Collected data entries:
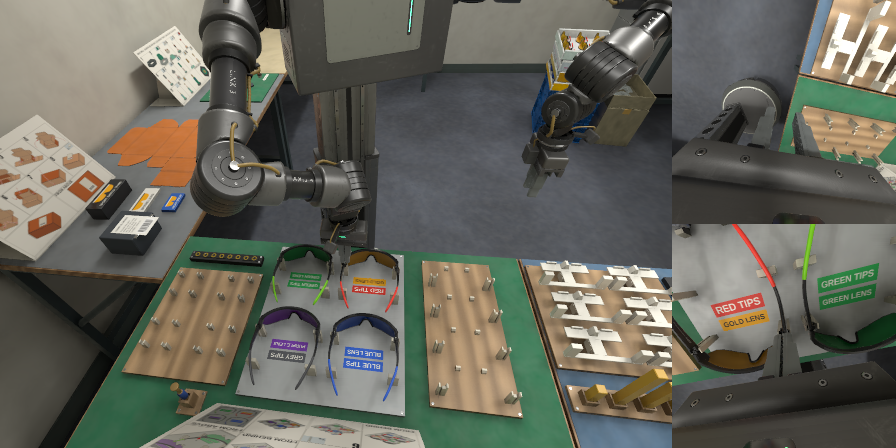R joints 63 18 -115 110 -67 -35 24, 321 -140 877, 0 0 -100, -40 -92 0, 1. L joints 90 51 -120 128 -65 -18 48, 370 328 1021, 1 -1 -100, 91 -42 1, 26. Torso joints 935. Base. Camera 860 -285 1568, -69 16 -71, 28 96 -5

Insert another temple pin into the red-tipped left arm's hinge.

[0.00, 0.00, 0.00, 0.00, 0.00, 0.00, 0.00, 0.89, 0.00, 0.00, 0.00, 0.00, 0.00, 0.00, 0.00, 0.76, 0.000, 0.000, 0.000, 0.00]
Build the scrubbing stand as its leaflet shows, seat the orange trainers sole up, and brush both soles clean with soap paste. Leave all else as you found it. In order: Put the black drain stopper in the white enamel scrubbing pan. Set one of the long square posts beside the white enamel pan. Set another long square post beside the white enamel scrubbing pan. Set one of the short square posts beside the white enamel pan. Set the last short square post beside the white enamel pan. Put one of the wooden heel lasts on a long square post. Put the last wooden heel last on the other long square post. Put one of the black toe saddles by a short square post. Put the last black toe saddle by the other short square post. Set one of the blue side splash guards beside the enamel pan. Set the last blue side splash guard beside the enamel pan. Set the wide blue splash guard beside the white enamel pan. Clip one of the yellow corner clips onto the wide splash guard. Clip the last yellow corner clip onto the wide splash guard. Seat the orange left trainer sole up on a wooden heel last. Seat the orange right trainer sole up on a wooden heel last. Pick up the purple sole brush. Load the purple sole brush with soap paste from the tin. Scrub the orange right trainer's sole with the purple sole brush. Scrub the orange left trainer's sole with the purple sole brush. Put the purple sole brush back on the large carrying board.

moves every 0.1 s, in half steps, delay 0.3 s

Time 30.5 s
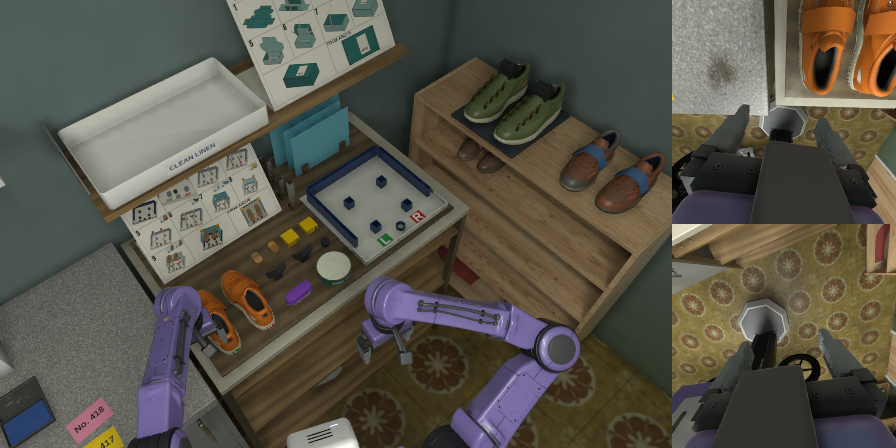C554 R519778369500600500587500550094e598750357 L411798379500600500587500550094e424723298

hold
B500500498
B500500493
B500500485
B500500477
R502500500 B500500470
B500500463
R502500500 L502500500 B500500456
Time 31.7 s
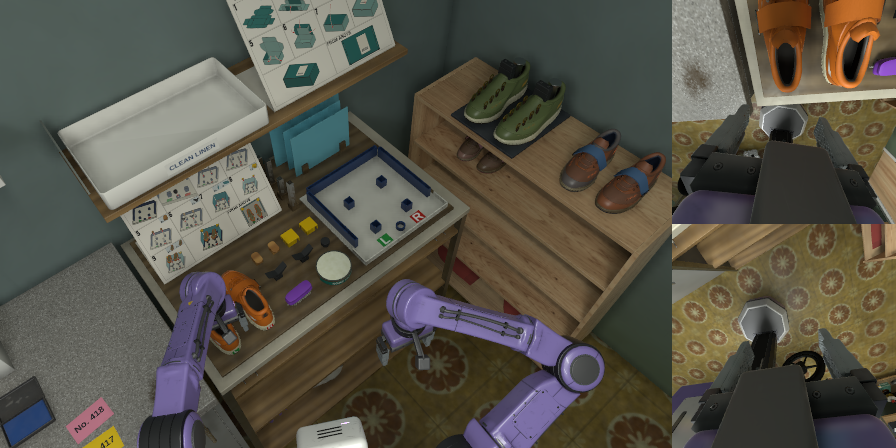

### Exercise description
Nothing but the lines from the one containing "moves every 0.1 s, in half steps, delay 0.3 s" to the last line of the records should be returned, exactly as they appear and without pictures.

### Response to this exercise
moves every 0.1 s, in half steps, delay 0.3 s

Time 30.5 s
C554 R519778369500600500587500550094e598750357 L411798379500600500587500550094e424723298

hold
B500500498
B500500493
B500500485
B500500477
R502500500 B500500470
B500500463
R502500500 L502500500 B500500456
Time 31.7 s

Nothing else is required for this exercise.